Ovarian cancer, Heredity & Genetics explained by Dr. Parijat Bhattacharjee
This video, titled "Ovarian cancer, Heredity & Genetics explained by Dr. Parijat Bhattacharjee" by Gynae Consultant, provides a comprehensive overview of how genetic mutations influence the risk of ovarian and associated cancers, alongside the clinical options available for high-risk families.
Introduction to Genetics and Cancer
- Gene Mutations: Genes act as chemical instructions made of DNA, determining how cells grow and function. While random mutations happen naturally all the time, only specific mutations can be passed down to become hereditary (familial) risks.
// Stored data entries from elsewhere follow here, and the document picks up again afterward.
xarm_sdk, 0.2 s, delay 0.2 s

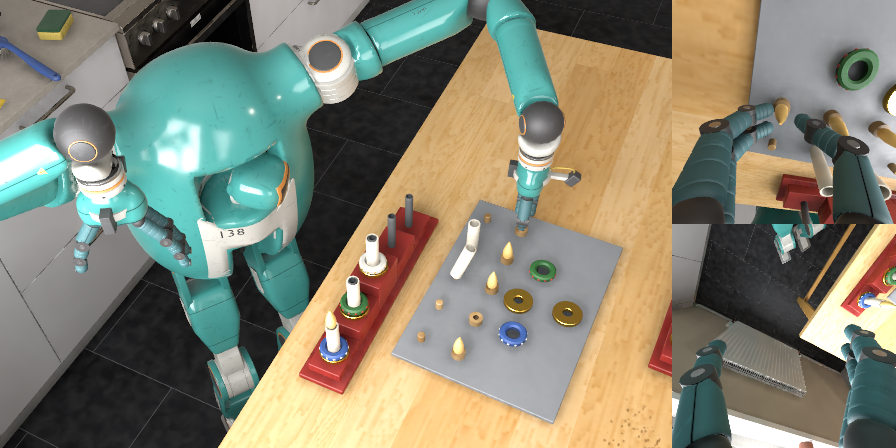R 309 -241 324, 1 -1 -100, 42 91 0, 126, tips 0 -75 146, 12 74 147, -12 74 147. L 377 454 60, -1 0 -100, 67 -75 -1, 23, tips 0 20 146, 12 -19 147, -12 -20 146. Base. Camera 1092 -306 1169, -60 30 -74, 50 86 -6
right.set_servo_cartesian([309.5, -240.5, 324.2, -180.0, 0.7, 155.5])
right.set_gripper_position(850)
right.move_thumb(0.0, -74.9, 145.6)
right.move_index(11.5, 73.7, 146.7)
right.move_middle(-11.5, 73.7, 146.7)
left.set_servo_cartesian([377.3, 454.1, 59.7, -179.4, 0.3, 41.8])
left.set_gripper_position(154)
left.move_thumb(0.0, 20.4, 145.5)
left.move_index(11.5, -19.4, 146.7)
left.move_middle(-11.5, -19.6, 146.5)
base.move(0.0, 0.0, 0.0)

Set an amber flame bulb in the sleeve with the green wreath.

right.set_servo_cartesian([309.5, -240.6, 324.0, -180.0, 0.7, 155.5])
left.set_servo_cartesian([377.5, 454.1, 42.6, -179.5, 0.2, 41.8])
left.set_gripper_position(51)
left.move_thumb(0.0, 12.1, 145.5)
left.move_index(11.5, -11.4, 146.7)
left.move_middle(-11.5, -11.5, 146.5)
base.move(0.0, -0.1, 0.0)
- Testing Criteria: Approximately 90% of ovarian cancers fall under the "non-mucinous" category. In the UK, medical guidelines dictate that all women diagnosed with a non-mucinous ovarian cancer should be offered genetic screening.
High-Risk Genetic Mutations
BRCA1 and BRCA2 Mutations
Abbreviated from "BReast CANcer," these mutations significantly raise the lifetime risk of several malignancies compared to a baseline general population risk of only 2%:
- BRCA1: Carries a 30% to 50% lifetime risk of developing ovarian cancer.
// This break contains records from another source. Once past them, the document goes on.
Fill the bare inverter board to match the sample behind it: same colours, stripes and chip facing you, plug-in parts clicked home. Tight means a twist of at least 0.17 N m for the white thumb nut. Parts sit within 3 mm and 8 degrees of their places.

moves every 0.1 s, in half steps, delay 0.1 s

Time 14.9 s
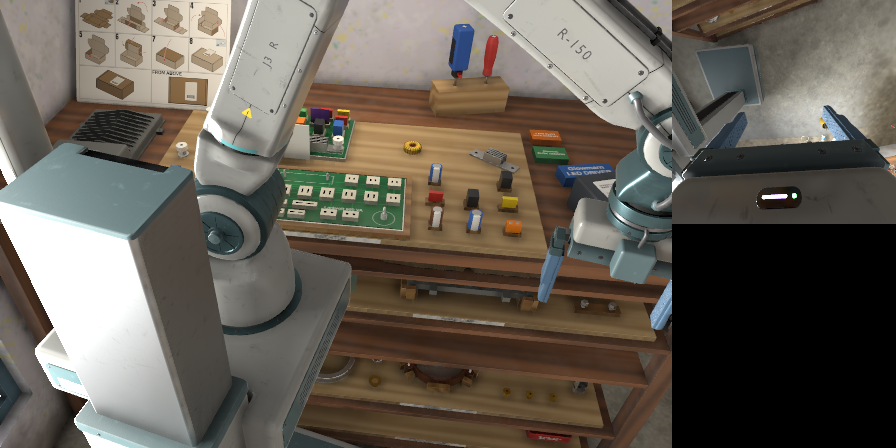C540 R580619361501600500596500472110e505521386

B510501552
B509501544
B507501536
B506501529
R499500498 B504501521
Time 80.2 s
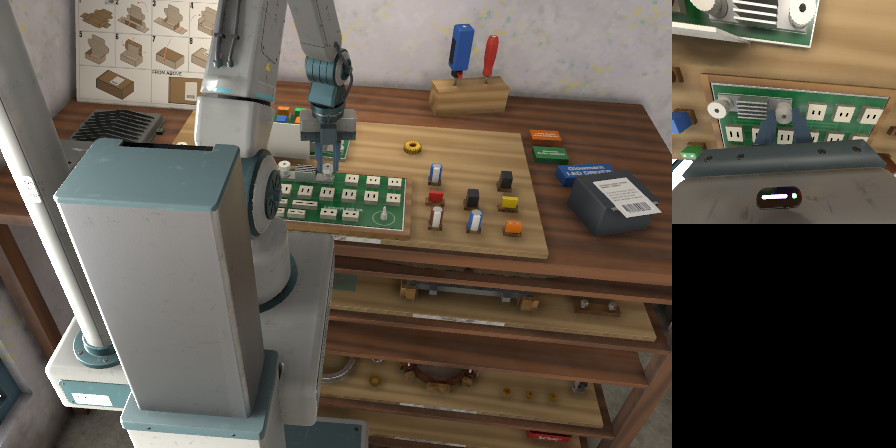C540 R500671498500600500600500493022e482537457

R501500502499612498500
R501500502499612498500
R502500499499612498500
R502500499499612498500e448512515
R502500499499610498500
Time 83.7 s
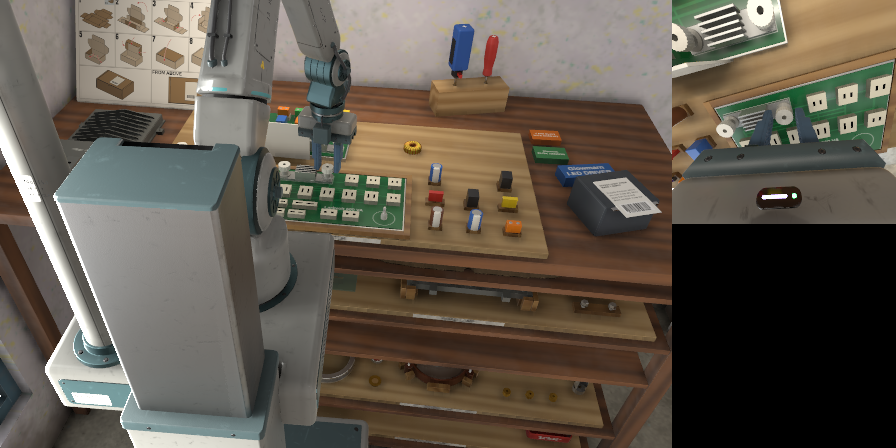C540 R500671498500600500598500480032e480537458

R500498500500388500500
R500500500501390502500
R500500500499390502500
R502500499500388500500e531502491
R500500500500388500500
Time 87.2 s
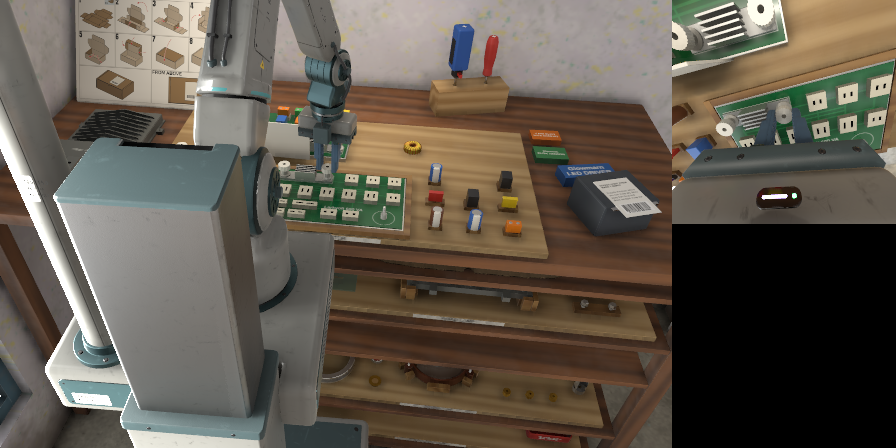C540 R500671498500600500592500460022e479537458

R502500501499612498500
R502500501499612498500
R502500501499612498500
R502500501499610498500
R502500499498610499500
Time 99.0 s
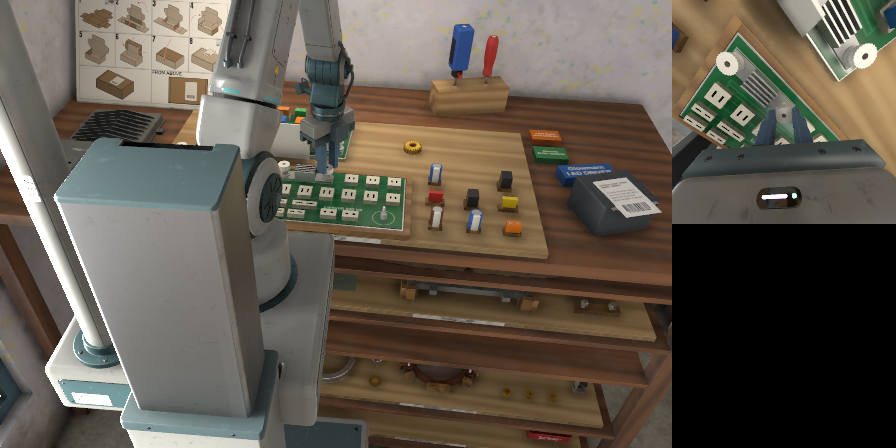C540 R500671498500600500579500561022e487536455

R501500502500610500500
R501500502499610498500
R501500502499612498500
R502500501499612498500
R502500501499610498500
- BRCA2: Carries a 10% to 25% lifetime risk of developing ovarian cancer.
- Associated Risks: Both genes spike breast cancer risks in men and women, elevate prostate cancer risks in men, and slightly increase pancreatic cancer risks (especially with BRCA2).
- Note: Certain demographics, such as the Ashkenazi Jewish community, face a tenfold higher rate of inheriting these mutations.
Other Genetic Syndromes
- Lynch Syndrome (HNPCC): Caused by mutations in genes like MSH2, MSH6, MLH1, or PMS2. Beyond a primary risk for bowel cancer, it carries a 9% to 12% lifetime risk for ovarian cancer, alongside elevated risks for endometrial, stomach, liver, kidney, bladder, skin, and brain cancers.
- RAD51C and RAD51D: Rare mutations that raise lifetime ovarian cancer risk to roughly 10%.
- Peutz-Jeghers Syndrome (STK11): An exceptionally rare condition (1 in 100,000 individuals) that presents an 18% risk of gynecological malignancy by age 80, most commonly causing ovarian sex cord-stromal tumors.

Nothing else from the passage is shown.